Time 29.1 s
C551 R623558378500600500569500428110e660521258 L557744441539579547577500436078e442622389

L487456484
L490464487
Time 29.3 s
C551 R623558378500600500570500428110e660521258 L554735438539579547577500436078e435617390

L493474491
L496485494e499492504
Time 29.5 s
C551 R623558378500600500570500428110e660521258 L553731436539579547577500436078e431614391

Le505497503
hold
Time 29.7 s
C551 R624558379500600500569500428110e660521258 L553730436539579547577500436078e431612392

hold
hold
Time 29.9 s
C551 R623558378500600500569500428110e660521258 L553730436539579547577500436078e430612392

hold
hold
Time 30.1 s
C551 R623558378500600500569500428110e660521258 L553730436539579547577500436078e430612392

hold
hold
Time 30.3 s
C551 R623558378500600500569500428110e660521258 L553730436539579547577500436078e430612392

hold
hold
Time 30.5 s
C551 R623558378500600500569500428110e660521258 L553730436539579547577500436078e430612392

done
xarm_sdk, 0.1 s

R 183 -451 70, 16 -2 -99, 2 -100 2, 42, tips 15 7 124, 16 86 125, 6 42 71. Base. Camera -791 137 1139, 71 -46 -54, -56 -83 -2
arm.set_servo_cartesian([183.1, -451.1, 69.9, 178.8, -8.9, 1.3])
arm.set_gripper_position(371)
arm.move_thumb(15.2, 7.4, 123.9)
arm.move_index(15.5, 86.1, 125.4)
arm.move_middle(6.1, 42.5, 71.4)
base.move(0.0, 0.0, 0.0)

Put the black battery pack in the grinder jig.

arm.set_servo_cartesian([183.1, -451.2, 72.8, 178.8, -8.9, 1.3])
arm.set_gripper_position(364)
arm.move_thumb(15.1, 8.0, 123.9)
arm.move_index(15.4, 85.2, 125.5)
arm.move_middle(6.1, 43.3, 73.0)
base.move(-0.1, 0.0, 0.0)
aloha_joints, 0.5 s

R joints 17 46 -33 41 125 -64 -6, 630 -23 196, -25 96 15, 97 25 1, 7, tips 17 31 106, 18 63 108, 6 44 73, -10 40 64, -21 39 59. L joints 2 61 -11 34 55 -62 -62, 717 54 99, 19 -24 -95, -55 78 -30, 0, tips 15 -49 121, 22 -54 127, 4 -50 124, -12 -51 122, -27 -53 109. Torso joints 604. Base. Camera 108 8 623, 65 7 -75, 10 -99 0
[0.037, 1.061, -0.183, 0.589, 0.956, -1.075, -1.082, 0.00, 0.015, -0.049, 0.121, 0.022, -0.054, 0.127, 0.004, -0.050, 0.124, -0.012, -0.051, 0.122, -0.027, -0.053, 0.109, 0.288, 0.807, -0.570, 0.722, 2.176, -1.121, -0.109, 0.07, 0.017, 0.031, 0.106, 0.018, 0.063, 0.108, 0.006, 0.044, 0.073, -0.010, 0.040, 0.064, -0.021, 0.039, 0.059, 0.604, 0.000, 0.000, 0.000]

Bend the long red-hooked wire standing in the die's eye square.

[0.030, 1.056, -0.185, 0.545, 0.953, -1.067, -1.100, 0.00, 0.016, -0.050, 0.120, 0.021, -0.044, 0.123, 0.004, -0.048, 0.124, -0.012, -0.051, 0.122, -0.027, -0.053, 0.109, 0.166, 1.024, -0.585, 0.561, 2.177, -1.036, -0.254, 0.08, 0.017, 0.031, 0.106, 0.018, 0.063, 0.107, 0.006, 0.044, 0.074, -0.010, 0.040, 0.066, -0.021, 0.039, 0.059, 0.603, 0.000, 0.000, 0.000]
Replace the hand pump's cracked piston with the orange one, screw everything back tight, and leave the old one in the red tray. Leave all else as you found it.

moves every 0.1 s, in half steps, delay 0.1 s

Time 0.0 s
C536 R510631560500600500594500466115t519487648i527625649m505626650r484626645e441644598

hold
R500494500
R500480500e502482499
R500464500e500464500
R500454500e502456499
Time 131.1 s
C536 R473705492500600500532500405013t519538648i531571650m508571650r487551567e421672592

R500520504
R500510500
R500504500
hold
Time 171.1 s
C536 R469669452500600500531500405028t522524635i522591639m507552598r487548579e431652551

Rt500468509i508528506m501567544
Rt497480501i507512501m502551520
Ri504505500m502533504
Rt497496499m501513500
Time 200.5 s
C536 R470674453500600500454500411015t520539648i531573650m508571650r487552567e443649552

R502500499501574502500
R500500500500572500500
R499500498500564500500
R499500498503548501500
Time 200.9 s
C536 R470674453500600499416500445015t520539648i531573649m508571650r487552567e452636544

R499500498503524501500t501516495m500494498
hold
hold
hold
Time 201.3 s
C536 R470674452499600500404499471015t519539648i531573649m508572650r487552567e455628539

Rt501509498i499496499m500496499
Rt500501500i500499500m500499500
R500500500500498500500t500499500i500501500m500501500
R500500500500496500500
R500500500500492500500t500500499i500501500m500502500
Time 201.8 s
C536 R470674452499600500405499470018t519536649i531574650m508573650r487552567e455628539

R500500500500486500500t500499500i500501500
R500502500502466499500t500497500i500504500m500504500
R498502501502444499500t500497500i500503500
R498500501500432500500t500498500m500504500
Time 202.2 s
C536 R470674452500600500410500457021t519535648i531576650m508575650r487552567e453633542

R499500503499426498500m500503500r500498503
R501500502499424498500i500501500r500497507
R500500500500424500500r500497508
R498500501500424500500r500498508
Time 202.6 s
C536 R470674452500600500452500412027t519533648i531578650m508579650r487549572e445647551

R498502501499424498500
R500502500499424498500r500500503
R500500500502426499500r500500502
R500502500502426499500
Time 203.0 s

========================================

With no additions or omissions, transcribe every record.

Time 29.1 s
C551 R623558378500600500569500428110e660521258 L557744441539579547577500436078e442622389

L487456484
L490464487
Time 29.3 s
C551 R623558378500600500570500428110e660521258 L554735438539579547577500436078e435617390

L493474491
L496485494e499492504
Time 29.5 s
C551 R623558378500600500570500428110e660521258 L553731436539579547577500436078e431614391

Le505497503
hold
Time 29.7 s
C551 R624558379500600500569500428110e660521258 L553730436539579547577500436078e431612392

hold
hold
Time 29.9 s
C551 R623558378500600500569500428110e660521258 L553730436539579547577500436078e430612392

hold
hold
Time 30.1 s
C551 R623558378500600500569500428110e660521258 L553730436539579547577500436078e430612392

hold
hold
Time 30.3 s
C551 R623558378500600500569500428110e660521258 L553730436539579547577500436078e430612392

hold
hold
Time 30.5 s
C551 R623558378500600500569500428110e660521258 L553730436539579547577500436078e430612392

done
xarm_sdk, 0.1 s

R 183 -451 70, 16 -2 -99, 2 -100 2, 42, tips 15 7 124, 16 86 125, 6 42 71. Base. Camera -791 137 1139, 71 -46 -54, -56 -83 -2
arm.set_servo_cartesian([183.1, -451.1, 69.9, 178.8, -8.9, 1.3])
arm.set_gripper_position(371)
arm.move_thumb(15.2, 7.4, 123.9)
arm.move_index(15.5, 86.1, 125.4)
arm.move_middle(6.1, 42.5, 71.4)
base.move(0.0, 0.0, 0.0)

Put the black battery pack in the grinder jig.

arm.set_servo_cartesian([183.1, -451.2, 72.8, 178.8, -8.9, 1.3])
arm.set_gripper_position(364)
arm.move_thumb(15.1, 8.0, 123.9)
arm.move_index(15.4, 85.2, 125.5)
arm.move_middle(6.1, 43.3, 73.0)
base.move(-0.1, 0.0, 0.0)
aloha_joints, 0.5 s

R joints 17 46 -33 41 125 -64 -6, 630 -23 196, -25 96 15, 97 25 1, 7, tips 17 31 106, 18 63 108, 6 44 73, -10 40 64, -21 39 59. L joints 2 61 -11 34 55 -62 -62, 717 54 99, 19 -24 -95, -55 78 -30, 0, tips 15 -49 121, 22 -54 127, 4 -50 124, -12 -51 122, -27 -53 109. Torso joints 604. Base. Camera 108 8 623, 65 7 -75, 10 -99 0
[0.037, 1.061, -0.183, 0.589, 0.956, -1.075, -1.082, 0.00, 0.015, -0.049, 0.121, 0.022, -0.054, 0.127, 0.004, -0.050, 0.124, -0.012, -0.051, 0.122, -0.027, -0.053, 0.109, 0.288, 0.807, -0.570, 0.722, 2.176, -1.121, -0.109, 0.07, 0.017, 0.031, 0.106, 0.018, 0.063, 0.108, 0.006, 0.044, 0.073, -0.010, 0.040, 0.064, -0.021, 0.039, 0.059, 0.604, 0.000, 0.000, 0.000]

Bend the long red-hooked wire standing in the die's eye square.

[0.030, 1.056, -0.185, 0.545, 0.953, -1.067, -1.100, 0.00, 0.016, -0.050, 0.120, 0.021, -0.044, 0.123, 0.004, -0.048, 0.124, -0.012, -0.051, 0.122, -0.027, -0.053, 0.109, 0.166, 1.024, -0.585, 0.561, 2.177, -1.036, -0.254, 0.08, 0.017, 0.031, 0.106, 0.018, 0.063, 0.107, 0.006, 0.044, 0.074, -0.010, 0.040, 0.066, -0.021, 0.039, 0.059, 0.603, 0.000, 0.000, 0.000]
Replace the hand pump's cracked piston with the orange one, screw everything back tight, and leave the old one in the red tray. Leave all else as you found it.

moves every 0.1 s, in half steps, delay 0.1 s

Time 0.0 s
C536 R510631560500600500594500466115t519487648i527625649m505626650r484626645e441644598

hold
R500494500
R500480500e502482499
R500464500e500464500
R500454500e502456499
Time 131.1 s
C536 R473705492500600500532500405013t519538648i531571650m508571650r487551567e421672592

R500520504
R500510500
R500504500
hold
Time 171.1 s
C536 R469669452500600500531500405028t522524635i522591639m507552598r487548579e431652551

Rt500468509i508528506m501567544
Rt497480501i507512501m502551520
Ri504505500m502533504
Rt497496499m501513500
Time 200.5 s
C536 R470674453500600500454500411015t520539648i531573650m508571650r487552567e443649552

R502500499501574502500
R500500500500572500500
R499500498500564500500
R499500498503548501500
Time 200.9 s
C536 R470674453500600499416500445015t520539648i531573649m508571650r487552567e452636544

R499500498503524501500t501516495m500494498
hold
hold
hold
Time 201.3 s
C536 R470674452499600500404499471015t519539648i531573649m508572650r487552567e455628539

Rt501509498i499496499m500496499
Rt500501500i500499500m500499500
R500500500500498500500t500499500i500501500m500501500
R500500500500496500500
R500500500500492500500t500500499i500501500m500502500
Time 201.8 s
C536 R470674452499600500405499470018t519536649i531574650m508573650r487552567e455628539

R500500500500486500500t500499500i500501500
R500502500502466499500t500497500i500504500m500504500
R498502501502444499500t500497500i500503500
R498500501500432500500t500498500m500504500
Time 202.2 s
C536 R470674452500600500410500457021t519535648i531576650m508575650r487552567e453633542

R499500503499426498500m500503500r500498503
R501500502499424498500i500501500r500497507
R500500500500424500500r500497508
R498500501500424500500r500498508
Time 202.6 s
C536 R470674452500600500452500412027t519533648i531578650m508579650r487549572e445647551

R498502501499424498500
R500502500499424498500r500500503
R500500500502426499500r500500502
R500502500502426499500
Time 203.0 s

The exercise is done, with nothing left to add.